Я стесняюсь ее, взяла из дома первую, что подвернулась, – спереди на ней двенадцать звезд и три стрелы, а сбоку – флаг России. Да, я сижу в палатке МЧС под стелой с огромными буквами «РОССИЯ», но исправить это у меня нет возможности, а кепка надета вроде как по доброй воле. Хотя, учитывая жару, тут у меня тоже было мало выбора.

– Это герб Адыгеи, мне ее подруга подарила, – говорю. – Я много путешествовала по Кавказу. В Дагестане была вот и в Нальчике.

– Горы – это так красиво!

– И ребята вон из Каспийска у нас были. – Аня, моя напарница по смене, сидит на пластиковом стуле и ест бутерброд на фоне колючей проволоки. Аня призналась мне чуть раньше, что западает на военных, у нее и муж военный, и сын, сейчас он в саду еще – по ее рассказам вырастет и тоже будет служить.

– И не страшно было?

– Когда? – одно пятнышко от военного грузовика отделяется и плывет в нашу сторону. Я пытаюсь найти глазами Машу, но не могу.

– На Кавказе.

– А?

– Ну ты говоришь – ездишь по Кавказу, девчонка молодая вон, не страшно?

– Вообще – нет, – тогда было не страшно, но тогда, не сейчас. – У меня друзья там.

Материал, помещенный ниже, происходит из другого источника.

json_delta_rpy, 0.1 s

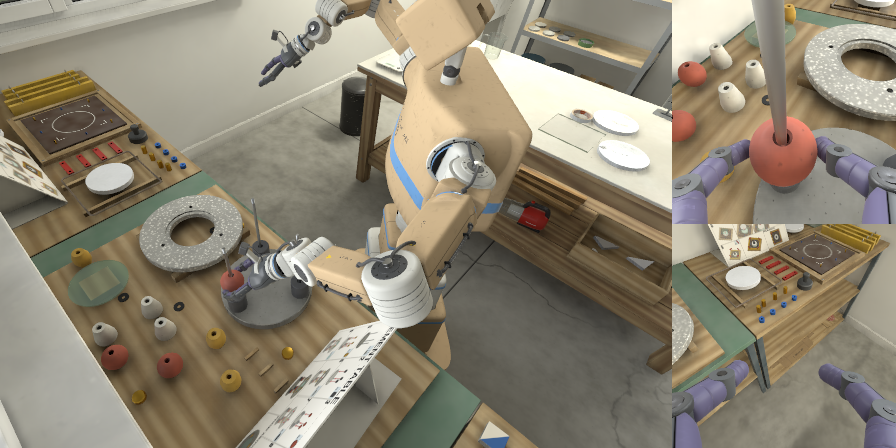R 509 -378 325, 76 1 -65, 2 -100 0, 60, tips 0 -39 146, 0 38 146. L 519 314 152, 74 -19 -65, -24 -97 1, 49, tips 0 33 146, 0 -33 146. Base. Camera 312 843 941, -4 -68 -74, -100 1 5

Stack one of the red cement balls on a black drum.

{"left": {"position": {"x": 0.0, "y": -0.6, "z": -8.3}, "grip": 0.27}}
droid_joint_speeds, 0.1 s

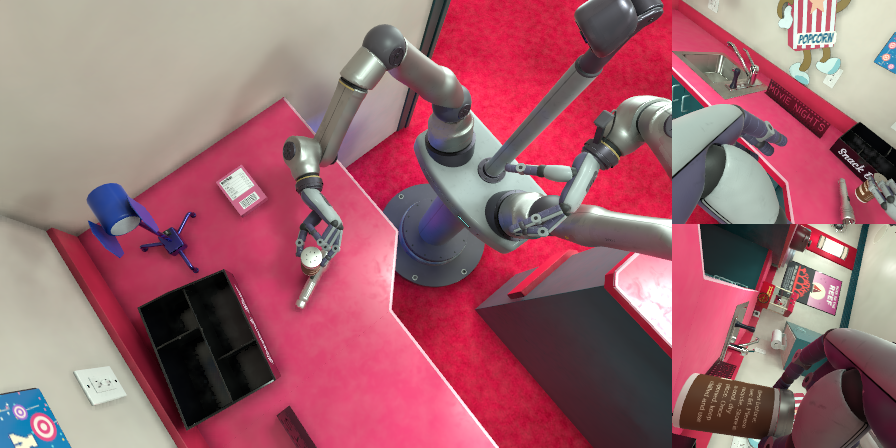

Да и стереотипы это всё. Там очень интересные ребята живут. Образованные и увлеченные. Вот у меня оттуда друзья есть, они ездят по селам и собирают песни. Песни, которые помнят еще в селах. Адыгея, Карачаево-Черкесия, нет, Кабардино-Балкария, и… и их в Москву, Питер, вон в Европу приглаша…

– Плесни чайку, – у пятнышка жажда.

– Черный, зеленый?

– Черный.

– Сахар, лимон?

– Нет.

– А мы вот как раз за водой собрались, – Аня поднимает семь пустых баклажек по пять и три литра, их мы таскаем за раз от будки со шлангом. – Поможете, может?

Она вызывающе ухмыляется и глядит на пятнышко в лоб. Я выныриваю из палатки-парника со стаканом чая, но не вдыхаю.

– Мне не до этого, девушка. Воевать кто будет? – пятнышко начинает таять, в итоге растворяется в общем пятне себе подобных. Я держу за бортики пластиковый стаканчик.

– И что потом друзья делают с этими песнями? – медбрат все еще тут, скорая стоит у шлагбаума, по столу ветром разметало пару салфеток. Кто-то положил мокрую ложку в сахар, и он слипся коричневыми кусками.